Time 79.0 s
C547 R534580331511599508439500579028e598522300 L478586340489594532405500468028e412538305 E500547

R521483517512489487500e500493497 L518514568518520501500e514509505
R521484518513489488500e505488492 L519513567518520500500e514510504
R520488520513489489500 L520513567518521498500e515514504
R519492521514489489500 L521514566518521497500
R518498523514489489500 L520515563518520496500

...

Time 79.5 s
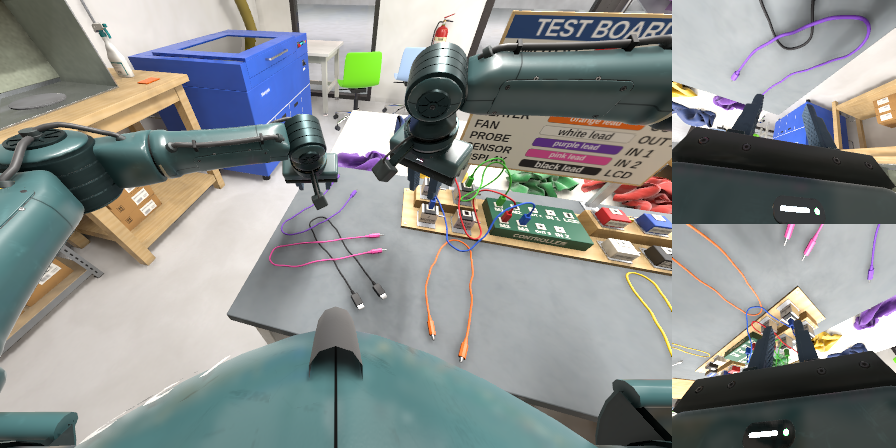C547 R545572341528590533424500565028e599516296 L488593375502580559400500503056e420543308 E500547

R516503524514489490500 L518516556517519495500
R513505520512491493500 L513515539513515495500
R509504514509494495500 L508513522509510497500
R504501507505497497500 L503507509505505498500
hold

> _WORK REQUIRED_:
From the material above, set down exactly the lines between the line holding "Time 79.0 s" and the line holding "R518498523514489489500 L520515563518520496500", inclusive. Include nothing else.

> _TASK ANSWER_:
Time 79.0 s
C547 R534580331511599508439500579028e598522300 L478586340489594532405500468028e412538305 E500547

R521483517512489487500e500493497 L518514568518520501500e514509505
R521484518513489488500e505488492 L519513567518520500500e514510504
R520488520513489489500 L520513567518521498500e515514504
R519492521514489489500 L521514566518521497500
R518498523514489489500 L520515563518520496500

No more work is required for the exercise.